Caregiver & Family Chat

Role: lead designer


Before we obtained a 1-800 number, we used to give out our personal cellphone numbers to our clients' families and caregivers so that they can contact us. To our surprise, most people who have our numbers texted us way more often than those who did call, it was as if we were texting with a friend. What we learned from this is that both our clients' families (baby boomers) and caregivers are very comfortable with texting with colleagues and managers for professional purposes.
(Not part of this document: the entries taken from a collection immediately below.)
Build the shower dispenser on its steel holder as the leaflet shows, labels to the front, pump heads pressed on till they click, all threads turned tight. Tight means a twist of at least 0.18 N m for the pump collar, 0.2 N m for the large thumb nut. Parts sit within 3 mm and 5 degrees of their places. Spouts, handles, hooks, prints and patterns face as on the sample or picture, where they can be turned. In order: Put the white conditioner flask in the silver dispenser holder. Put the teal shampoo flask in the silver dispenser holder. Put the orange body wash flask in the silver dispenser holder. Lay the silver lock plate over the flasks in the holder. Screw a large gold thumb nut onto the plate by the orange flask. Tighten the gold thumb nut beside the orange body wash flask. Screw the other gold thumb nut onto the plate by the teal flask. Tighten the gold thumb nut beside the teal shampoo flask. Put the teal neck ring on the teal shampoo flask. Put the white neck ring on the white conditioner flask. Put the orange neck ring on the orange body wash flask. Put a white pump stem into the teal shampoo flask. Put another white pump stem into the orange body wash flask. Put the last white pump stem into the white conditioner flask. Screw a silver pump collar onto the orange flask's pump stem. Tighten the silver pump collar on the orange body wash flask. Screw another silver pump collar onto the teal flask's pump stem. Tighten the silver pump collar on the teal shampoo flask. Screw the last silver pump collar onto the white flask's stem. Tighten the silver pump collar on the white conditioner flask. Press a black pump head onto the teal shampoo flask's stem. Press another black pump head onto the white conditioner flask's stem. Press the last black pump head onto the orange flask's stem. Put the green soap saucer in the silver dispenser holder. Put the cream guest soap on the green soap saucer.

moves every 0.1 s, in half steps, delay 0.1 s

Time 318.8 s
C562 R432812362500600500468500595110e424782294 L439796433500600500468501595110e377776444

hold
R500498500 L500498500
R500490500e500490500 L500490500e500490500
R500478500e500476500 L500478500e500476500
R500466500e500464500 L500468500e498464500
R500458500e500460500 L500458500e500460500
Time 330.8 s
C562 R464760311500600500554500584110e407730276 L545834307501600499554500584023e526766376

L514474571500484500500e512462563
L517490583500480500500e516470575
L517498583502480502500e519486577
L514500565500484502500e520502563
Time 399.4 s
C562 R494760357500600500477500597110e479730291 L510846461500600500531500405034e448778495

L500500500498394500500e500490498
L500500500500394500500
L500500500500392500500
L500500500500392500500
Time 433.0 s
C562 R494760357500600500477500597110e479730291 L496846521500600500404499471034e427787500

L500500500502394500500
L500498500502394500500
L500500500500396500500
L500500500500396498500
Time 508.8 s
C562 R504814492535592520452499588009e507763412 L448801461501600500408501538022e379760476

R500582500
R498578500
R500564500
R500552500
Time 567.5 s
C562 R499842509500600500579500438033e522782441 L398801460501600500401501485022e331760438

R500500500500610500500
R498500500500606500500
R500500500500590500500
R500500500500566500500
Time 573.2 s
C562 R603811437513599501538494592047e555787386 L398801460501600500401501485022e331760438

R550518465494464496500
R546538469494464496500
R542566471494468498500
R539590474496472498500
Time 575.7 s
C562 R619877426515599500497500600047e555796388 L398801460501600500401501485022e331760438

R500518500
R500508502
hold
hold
Eventually we got ourselves a 1-800 number from Twilio and set up Front to send and receive text messages. While Front is great at handling single threaded conversations, it has a few glaring drawbacks:

  • it isn't HIPAA compliant. We exchange personal health information with client's families and caregivers all the time, text messages isn't a secure way to handle sensitive personal health information
  • we needed a way to create a mutual chat room for the clients' families and caregivers together. Families would often times tell us information that we would need to relay it back to the caregiver. Allowing them to directly text with one another without having to use their own phone numbers would be extremely valuable

Solving Our Own Needs

We sketched out the first version of the chat app based on the requirements that we would want for ourselves. The app has to be able do a few things for it to be considered useful:

  • it is HIPAA compliant
  • it can create a group chat with both clients' family members and caregivers
  • it can have private chats with a family member and/or a caregiver
  • it also has a family and caregiver version of the app

Can We Sell This Software?

As makers of software, we immediately thought to ourselves: are there other home care companies who can also use this chat software? How would they use it? Would they trust using our software with their clients? How much money would they be willing to pay?

We want to figure out a way to test our hypothesis with other home care agencies without costing a lot of money. Since we haven't written a single line of code, we decided that if we can collect 10 LOIs in the next 45 days then we'll invest time and money into writing the app. Because the home care companies are small businesses themselves, the nature of B2B selling requires us to have a demo ready to expedite the process. Without an actual product, we used Invision to stitch together a high fidelity click-through mockup that we will use during conference calls.

From the perspective of a care manager, the chat app allows her to manage all communications in one place, while being HIPAA compliant. Under CLIENTS, each client has their own chat thread which is comprised of multiple conversations that can be a 1-to-1 chat or many-to-many chat. Under the PRIVATE CHAT, a care manager can start a conversation with one or multiple caregivers. This section is designated for conversations with other caregivers on general items such as schedules, work arrangements and concerns. The first order object in PRIVATE CHAT is a caregiver, whereas the first order object in CLIENTS is a client.


The Result

After 45 days, we weren't able to get 10 LOIs as we had hoped. We managed to get only 2 LOIs from 20 demos we did in that period. From the feedback that we gathered, a standalone chat app simply isn't mission critical enough for companies to buy. Many companies use an existing CRM solution that they use to manage everything from scheduling, managing caregivers, charging clients and processing payroll. We were told that this CRM solution has a chat capability, although we weren't sure if it worked the same way as we had designed.